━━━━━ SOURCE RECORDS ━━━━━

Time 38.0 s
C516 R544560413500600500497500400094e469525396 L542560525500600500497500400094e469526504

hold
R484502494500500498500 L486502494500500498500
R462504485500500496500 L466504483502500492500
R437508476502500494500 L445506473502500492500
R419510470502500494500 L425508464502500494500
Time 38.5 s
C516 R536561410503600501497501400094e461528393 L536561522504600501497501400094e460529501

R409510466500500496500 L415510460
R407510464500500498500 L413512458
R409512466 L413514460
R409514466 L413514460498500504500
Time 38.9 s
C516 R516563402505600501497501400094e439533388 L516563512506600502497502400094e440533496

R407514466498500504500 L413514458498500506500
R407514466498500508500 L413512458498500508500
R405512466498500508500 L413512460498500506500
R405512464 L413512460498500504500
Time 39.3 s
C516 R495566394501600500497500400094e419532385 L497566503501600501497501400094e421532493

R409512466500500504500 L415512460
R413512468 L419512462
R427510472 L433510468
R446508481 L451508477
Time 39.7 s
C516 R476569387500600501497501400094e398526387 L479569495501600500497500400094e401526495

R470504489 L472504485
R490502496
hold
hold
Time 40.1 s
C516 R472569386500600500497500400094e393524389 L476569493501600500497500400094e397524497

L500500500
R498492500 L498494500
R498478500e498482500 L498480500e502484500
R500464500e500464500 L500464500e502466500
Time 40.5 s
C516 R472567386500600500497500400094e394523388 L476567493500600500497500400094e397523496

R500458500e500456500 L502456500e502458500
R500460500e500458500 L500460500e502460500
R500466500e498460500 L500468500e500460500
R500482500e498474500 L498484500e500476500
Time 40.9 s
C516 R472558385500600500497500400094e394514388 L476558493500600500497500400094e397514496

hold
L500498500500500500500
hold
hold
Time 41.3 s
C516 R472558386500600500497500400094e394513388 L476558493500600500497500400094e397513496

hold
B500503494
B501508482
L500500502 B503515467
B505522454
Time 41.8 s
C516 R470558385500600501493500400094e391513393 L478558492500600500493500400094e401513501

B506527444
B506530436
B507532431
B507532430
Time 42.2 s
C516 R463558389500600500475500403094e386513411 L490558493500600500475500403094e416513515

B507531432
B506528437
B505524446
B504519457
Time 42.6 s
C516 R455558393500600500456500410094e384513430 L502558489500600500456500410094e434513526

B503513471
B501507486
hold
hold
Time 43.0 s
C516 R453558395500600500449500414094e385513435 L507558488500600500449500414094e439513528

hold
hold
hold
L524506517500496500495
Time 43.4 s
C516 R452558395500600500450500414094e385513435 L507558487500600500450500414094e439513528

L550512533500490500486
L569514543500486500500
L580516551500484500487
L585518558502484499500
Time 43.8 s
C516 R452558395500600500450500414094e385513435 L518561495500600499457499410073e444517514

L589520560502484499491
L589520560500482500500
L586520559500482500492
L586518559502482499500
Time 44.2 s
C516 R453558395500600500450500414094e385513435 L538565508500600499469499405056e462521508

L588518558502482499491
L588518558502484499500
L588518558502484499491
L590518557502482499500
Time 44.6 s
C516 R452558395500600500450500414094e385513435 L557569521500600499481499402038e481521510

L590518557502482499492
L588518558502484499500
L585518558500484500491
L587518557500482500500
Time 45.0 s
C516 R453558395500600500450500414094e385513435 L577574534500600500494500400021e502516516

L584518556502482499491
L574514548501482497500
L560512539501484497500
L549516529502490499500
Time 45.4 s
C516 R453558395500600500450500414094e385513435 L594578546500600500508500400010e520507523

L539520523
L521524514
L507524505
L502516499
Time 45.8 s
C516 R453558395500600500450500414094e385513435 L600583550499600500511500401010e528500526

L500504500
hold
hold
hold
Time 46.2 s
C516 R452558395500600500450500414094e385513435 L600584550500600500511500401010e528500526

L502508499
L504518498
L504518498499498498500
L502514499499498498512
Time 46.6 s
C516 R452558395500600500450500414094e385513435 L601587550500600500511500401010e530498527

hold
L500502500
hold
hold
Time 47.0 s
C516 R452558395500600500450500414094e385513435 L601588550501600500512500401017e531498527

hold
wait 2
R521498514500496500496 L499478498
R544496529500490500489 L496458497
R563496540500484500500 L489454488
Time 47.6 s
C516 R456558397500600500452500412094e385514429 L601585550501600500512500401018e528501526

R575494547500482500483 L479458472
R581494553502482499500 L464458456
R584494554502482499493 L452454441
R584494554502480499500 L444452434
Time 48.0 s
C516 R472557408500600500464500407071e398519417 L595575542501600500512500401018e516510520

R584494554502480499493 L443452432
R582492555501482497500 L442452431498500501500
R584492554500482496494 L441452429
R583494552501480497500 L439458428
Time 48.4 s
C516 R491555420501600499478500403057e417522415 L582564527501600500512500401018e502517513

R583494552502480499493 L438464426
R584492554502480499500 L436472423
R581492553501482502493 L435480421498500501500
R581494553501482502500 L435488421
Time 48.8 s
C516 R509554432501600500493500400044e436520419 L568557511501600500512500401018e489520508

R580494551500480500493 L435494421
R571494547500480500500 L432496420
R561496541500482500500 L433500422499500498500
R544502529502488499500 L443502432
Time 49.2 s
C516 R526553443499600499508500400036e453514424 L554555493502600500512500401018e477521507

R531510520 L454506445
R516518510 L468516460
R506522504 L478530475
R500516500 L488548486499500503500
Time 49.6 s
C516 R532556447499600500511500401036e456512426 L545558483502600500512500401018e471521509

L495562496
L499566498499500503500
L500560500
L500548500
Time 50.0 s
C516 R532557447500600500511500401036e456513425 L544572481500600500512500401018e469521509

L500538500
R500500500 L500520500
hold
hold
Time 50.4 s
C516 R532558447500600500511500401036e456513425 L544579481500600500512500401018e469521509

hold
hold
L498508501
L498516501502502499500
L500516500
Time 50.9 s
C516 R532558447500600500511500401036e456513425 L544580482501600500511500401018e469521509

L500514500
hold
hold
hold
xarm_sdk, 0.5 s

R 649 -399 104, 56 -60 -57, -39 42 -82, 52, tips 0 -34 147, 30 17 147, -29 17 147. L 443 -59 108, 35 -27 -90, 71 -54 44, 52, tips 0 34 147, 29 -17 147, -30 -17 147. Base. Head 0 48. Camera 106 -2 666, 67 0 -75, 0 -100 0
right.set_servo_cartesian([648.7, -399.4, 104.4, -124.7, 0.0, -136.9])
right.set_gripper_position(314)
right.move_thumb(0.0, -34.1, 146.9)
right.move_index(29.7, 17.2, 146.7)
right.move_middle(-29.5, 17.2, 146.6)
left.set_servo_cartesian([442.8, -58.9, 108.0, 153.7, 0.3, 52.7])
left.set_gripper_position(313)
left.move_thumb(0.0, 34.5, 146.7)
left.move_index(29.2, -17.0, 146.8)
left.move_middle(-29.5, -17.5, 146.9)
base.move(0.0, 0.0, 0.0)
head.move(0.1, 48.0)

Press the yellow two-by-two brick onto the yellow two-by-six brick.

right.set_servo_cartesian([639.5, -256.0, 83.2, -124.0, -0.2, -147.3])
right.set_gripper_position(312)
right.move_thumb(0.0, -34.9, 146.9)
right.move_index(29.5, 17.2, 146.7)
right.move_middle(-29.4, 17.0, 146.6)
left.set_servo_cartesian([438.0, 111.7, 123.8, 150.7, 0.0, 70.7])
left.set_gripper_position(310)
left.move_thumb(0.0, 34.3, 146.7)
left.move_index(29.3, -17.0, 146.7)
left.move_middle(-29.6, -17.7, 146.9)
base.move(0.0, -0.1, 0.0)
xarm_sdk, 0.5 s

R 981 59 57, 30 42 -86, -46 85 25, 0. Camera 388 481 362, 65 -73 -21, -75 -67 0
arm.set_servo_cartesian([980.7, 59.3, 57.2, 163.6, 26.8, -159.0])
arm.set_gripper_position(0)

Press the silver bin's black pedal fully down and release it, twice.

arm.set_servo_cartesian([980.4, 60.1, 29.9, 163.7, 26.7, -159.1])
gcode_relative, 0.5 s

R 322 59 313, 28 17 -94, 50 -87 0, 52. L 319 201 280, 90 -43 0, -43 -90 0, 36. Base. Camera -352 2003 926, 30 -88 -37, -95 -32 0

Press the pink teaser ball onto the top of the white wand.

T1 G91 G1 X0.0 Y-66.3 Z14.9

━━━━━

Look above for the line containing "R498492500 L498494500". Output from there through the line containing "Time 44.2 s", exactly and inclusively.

R498492500 L498494500
R498478500e498482500 L498480500e502484500
R500464500e500464500 L500464500e502466500
Time 40.5 s
C516 R472567386500600500497500400094e394523388 L476567493500600500497500400094e397523496

R500458500e500456500 L502456500e502458500
R500460500e500458500 L500460500e502460500
R500466500e498460500 L500468500e500460500
R500482500e498474500 L498484500e500476500
Time 40.9 s
C516 R472558385500600500497500400094e394514388 L476558493500600500497500400094e397514496

hold
L500498500500500500500
hold
hold
Time 41.3 s
C516 R472558386500600500497500400094e394513388 L476558493500600500497500400094e397513496

hold
B500503494
B501508482
L500500502 B503515467
B505522454
Time 41.8 s
C516 R470558385500600501493500400094e391513393 L478558492500600500493500400094e401513501

B506527444
B506530436
B507532431
B507532430
Time 42.2 s
C516 R463558389500600500475500403094e386513411 L490558493500600500475500403094e416513515

B507531432
B506528437
B505524446
B504519457
Time 42.6 s
C516 R455558393500600500456500410094e384513430 L502558489500600500456500410094e434513526

B503513471
B501507486
hold
hold
Time 43.0 s
C516 R453558395500600500449500414094e385513435 L507558488500600500449500414094e439513528

hold
hold
hold
L524506517500496500495
Time 43.4 s
C516 R452558395500600500450500414094e385513435 L507558487500600500450500414094e439513528

L550512533500490500486
L569514543500486500500
L580516551500484500487
L585518558502484499500
Time 43.8 s
C516 R452558395500600500450500414094e385513435 L518561495500600499457499410073e444517514

L589520560502484499491
L589520560500482500500
L586520559500482500492
L586518559502482499500
Time 44.2 s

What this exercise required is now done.